Ratownik z nadmorskiego kurortu w Toskanii został dyscyplinarnie przesunięty na inną plażę za to, że zabronił całować się dwóm gejom. Incydent w kurorcie Lecciona wywołał oburzenie środowisk gejowskich we Włoszech.
- Co wy robicie, przecież tutaj są rodziny - miał według mediów krzyczeć ratownik na dwóch trzydziestolatków z Mediolanu całujących się na wydmie.
Błąd przez dzieci
Stowarzyszenia homoseksualistów zażądały ukarania mężczyzny i odebrania licencji właścicielowi plaży. Ten uspokoił nastroje, przenosząc ratownika do innego miejsca i przepraszając za to, co się stało. Wcześniej powiedział miejscowej prasie, że ratownik tłumaczył swą interwencję tym, że na plaży były dzieci.

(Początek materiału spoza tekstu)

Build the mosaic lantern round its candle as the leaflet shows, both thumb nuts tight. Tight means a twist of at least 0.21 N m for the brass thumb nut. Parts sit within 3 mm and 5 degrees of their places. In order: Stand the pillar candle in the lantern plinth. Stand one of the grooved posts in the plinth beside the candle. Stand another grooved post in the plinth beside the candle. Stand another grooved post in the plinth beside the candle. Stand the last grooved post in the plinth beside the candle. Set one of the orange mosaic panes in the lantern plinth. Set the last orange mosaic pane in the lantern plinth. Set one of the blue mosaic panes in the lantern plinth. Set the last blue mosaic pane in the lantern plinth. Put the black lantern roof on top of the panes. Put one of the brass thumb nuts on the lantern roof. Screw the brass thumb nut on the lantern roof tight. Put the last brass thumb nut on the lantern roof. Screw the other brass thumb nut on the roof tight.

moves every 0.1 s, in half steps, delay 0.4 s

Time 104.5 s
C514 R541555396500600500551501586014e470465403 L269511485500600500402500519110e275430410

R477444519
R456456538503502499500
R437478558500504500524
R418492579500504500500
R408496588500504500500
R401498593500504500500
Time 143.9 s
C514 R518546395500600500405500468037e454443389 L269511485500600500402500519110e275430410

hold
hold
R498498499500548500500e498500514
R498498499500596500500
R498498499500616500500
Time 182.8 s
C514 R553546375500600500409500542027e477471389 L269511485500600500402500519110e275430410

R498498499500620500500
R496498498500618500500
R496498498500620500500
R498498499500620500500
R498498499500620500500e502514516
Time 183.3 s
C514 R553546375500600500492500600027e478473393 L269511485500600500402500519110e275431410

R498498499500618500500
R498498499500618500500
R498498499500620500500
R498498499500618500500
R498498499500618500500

- Właściciel plaży przyznał, że to był nieprzyjemny błąd - ogłosił burmistrz pobliskiego Viareggio Luca Lunardini, zapewniając, że w jego przekonaniu był to "odosobniony incydent".
Przyjazna okolica
Lecciona leży tuż obok miejscowości Torre del Lago, niezwykle popularnej wśród gejów i lesbijek z powodu otwartości wobec nich. Stowarzyszenia gejowskie zaapelowały do lokalnych władz, aby nie dopuściły do powtórzenia się takiej sytuacji.